Find more details about the mini projects, code reviews, and their policies here.
Exams: One midterm and a cumulative final exam covering the concepts we see in class and in the mini projects. The exams constitute 30% of the final grade.
The course emphasizes learning through practice and receiving feedback on assignments.
Time Commitment
In a typical week, students are expected to attend the three lectures and the one to two discussion sections weekly (~9 hours) and allocate ~0.5-1 hours for class pre-work. This is a coding heavy course, and students will need to allocate 6-8 hours per week on average to work on the mini projects.
The best way to practice for the exams is by doing the mini projects and engaging in the lecture pre-work and in-class activities. However, we will adjust the assigned workload during the week of the midterm and final to allow students some time to review the lecture notes and material, if they so wish.
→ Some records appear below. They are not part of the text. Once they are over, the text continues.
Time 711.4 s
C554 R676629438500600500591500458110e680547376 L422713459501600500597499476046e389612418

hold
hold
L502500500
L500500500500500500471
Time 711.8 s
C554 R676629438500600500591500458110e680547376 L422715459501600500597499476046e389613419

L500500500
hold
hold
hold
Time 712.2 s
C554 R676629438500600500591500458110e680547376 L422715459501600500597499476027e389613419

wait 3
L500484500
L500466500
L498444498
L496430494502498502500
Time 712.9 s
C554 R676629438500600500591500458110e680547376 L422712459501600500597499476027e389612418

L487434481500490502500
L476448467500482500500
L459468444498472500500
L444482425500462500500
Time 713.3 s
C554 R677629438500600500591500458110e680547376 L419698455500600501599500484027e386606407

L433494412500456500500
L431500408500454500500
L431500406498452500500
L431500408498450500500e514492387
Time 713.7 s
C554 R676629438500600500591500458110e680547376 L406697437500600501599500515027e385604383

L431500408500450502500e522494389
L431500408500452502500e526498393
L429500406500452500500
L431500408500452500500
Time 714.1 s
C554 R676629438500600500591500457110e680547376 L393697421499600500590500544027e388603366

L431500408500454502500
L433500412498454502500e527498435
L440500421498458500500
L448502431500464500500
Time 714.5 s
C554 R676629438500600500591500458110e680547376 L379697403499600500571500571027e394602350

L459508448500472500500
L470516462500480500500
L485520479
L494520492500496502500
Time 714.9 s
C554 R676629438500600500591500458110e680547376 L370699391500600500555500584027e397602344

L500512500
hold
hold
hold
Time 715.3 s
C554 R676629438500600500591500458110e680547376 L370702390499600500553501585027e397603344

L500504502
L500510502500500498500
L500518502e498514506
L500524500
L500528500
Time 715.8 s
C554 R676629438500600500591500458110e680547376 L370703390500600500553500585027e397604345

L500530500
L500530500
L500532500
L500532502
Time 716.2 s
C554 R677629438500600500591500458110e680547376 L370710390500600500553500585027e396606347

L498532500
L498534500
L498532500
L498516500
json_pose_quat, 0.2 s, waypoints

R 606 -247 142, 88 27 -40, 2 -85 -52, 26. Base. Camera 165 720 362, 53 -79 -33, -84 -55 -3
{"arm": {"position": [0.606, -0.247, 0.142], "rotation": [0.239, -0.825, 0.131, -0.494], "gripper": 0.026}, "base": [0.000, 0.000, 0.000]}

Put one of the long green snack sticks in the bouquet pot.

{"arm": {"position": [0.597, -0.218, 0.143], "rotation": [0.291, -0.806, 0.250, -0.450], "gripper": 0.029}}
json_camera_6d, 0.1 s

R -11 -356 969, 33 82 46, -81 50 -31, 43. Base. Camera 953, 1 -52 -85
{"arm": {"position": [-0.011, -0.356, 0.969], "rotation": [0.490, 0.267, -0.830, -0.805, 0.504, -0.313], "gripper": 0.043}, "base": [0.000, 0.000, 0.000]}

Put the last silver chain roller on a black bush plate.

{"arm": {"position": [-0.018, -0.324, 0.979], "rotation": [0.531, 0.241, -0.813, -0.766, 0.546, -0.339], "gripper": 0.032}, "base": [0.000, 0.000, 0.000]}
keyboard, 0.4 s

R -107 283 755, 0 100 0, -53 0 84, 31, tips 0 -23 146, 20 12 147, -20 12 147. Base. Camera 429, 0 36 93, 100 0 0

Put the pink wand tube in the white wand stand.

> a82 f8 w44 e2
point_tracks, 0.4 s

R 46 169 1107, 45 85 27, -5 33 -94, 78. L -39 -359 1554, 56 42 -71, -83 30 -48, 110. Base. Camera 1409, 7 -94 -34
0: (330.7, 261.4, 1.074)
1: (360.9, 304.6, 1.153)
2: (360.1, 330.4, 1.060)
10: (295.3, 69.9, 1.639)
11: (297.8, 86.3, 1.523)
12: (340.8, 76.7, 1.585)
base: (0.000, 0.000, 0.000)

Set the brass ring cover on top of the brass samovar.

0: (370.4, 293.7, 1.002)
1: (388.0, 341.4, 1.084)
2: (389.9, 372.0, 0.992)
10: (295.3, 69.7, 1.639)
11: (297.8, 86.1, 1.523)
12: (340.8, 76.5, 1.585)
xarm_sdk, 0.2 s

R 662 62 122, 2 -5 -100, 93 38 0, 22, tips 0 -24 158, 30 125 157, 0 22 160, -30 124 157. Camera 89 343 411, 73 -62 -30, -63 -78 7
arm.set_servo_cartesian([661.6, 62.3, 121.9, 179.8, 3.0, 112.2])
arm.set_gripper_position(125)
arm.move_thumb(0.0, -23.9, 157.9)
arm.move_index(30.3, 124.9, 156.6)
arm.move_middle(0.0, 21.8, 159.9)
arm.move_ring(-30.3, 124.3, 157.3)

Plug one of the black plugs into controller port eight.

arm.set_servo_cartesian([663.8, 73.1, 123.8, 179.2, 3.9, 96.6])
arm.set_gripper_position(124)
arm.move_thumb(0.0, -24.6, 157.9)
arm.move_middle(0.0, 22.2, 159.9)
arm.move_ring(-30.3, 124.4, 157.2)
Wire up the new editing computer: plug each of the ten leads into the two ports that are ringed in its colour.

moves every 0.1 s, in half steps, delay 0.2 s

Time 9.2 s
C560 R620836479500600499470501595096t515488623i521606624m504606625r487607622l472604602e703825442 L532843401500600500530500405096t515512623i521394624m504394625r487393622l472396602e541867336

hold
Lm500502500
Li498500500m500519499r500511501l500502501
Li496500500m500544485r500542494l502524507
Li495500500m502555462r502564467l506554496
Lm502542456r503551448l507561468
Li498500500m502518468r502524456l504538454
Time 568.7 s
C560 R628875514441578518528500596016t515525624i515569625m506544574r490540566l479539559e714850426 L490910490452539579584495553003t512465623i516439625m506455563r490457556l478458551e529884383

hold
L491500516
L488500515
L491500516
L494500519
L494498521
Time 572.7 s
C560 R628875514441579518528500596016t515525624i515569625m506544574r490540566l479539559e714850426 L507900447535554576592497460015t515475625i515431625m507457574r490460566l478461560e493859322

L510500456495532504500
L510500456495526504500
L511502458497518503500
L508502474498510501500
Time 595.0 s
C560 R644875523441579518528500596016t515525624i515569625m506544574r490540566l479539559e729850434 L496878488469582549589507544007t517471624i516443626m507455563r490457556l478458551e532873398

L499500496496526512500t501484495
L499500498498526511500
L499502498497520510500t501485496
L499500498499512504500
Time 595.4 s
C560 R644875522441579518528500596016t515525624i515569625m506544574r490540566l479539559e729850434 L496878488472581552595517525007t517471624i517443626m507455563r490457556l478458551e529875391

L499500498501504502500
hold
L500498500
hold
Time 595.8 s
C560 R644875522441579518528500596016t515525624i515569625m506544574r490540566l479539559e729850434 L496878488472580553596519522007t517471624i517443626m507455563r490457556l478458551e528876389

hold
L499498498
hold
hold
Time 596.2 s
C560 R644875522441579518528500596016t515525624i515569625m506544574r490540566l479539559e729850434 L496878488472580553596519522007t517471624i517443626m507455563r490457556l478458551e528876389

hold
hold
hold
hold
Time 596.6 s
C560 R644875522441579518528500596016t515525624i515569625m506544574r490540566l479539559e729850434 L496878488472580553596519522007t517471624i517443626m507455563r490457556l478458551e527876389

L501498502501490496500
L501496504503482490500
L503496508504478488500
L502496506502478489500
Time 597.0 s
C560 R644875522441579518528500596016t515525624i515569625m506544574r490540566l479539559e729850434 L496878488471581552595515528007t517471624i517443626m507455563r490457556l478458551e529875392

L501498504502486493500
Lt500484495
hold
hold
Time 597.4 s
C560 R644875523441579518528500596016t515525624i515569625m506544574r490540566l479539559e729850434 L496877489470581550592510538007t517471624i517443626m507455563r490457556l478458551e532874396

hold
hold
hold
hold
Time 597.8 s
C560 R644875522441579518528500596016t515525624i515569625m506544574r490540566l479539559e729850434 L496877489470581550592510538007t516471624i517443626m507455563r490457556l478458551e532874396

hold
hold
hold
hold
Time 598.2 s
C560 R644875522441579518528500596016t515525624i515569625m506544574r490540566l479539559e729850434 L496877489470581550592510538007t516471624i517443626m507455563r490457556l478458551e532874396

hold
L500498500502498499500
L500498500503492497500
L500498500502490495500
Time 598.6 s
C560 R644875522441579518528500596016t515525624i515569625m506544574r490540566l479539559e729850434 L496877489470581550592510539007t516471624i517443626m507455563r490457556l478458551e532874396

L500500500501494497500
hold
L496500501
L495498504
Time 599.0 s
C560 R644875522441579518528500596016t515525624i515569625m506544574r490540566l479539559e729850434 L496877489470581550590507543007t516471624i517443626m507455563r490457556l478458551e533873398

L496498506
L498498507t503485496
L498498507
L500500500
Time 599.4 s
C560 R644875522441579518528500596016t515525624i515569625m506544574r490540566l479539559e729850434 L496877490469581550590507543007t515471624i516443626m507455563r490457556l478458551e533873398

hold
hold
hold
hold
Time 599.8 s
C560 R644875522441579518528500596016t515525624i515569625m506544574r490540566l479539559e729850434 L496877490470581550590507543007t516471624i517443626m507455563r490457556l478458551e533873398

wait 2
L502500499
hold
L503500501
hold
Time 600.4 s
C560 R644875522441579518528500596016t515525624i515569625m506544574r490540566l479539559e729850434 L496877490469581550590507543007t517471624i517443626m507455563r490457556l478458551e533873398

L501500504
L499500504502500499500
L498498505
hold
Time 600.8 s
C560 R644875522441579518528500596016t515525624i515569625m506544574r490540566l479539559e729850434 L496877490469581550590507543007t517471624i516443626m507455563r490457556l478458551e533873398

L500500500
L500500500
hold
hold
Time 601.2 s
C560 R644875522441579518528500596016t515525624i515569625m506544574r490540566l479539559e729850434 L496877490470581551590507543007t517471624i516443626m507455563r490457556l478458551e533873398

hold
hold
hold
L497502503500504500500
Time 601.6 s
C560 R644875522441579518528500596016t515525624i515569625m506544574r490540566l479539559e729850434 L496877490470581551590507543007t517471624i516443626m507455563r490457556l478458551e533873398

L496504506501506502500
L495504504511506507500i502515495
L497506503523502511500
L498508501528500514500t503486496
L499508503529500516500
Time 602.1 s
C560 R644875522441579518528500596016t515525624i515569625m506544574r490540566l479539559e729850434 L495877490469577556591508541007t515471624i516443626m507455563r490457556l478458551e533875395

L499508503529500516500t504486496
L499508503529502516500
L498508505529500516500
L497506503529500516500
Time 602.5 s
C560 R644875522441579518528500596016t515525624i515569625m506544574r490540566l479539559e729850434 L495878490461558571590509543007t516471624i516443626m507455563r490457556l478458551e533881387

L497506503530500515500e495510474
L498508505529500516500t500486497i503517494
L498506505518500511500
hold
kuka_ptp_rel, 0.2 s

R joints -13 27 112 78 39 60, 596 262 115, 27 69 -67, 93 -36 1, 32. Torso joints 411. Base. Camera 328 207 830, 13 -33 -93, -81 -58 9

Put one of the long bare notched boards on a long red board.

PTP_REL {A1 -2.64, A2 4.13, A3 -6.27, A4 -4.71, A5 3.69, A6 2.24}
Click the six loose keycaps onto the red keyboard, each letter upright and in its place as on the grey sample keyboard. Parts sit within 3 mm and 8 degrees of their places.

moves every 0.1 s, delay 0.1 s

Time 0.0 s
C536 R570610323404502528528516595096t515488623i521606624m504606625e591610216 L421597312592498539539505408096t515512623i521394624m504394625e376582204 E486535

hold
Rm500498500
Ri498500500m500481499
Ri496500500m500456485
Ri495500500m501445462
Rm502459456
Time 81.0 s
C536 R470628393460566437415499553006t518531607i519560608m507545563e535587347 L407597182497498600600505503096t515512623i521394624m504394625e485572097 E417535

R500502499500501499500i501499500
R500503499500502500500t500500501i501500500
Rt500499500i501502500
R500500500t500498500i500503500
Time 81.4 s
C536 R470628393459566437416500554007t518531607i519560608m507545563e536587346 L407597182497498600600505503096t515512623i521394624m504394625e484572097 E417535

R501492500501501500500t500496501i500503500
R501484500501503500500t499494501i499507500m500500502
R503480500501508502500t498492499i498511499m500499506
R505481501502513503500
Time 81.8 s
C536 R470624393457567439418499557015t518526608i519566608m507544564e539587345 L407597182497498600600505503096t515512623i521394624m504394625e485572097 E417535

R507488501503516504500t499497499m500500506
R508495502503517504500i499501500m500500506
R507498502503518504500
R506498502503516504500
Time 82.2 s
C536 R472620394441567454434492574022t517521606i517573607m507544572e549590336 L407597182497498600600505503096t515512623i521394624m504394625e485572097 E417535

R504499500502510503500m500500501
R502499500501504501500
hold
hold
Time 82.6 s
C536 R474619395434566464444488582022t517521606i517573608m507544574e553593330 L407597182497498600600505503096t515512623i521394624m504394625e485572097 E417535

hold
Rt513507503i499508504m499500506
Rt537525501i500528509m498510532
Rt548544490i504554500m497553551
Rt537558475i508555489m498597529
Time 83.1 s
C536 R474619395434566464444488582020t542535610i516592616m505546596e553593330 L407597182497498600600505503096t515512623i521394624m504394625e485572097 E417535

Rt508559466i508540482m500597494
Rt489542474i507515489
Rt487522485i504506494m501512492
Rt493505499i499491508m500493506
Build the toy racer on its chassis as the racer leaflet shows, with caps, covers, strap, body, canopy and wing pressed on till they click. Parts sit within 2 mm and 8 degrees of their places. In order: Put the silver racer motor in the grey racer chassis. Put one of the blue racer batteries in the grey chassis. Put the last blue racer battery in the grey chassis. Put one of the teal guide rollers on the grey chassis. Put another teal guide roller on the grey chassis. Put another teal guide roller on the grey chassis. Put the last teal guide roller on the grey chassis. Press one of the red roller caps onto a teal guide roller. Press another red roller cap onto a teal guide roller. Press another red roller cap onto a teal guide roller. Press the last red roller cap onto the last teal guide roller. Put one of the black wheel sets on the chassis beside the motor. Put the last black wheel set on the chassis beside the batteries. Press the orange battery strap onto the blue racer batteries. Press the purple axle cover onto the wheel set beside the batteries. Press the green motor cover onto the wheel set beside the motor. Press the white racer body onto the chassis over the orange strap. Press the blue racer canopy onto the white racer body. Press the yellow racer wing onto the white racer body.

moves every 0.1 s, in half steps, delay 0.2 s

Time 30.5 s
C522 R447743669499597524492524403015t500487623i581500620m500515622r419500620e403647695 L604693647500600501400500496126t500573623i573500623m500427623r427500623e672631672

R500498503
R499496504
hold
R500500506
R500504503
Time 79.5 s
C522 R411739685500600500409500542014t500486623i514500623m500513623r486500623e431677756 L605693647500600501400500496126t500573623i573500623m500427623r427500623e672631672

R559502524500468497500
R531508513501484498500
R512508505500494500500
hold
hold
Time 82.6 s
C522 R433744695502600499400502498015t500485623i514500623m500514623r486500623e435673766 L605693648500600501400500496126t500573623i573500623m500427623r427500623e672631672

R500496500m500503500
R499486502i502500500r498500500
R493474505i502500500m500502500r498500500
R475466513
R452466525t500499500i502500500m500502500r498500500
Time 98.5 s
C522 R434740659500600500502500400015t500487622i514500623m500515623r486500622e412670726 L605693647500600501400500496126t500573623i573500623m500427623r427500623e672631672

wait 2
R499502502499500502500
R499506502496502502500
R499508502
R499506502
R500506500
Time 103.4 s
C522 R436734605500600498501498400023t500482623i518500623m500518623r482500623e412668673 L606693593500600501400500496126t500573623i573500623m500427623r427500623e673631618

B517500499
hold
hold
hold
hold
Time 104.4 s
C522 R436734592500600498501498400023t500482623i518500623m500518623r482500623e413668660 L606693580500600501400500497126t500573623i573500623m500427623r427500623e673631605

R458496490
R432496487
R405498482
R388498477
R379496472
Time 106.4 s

In total, we expect students to allocate 16-20 hours per week to DS 210 between attending lectures, discussion, and projects.
This is a programming heavy course that pushes students to practice and improve their programming skills. We believe this is crucial to students’ careers, growth, and job prospects. In return, the teaching staff commits to dedicating themselves to helping the students in and outside of class, and providing them with feedback, resources, and guidance to ensure they succeed.
We are on your side as you battle programming, computers, and the Rust compiler.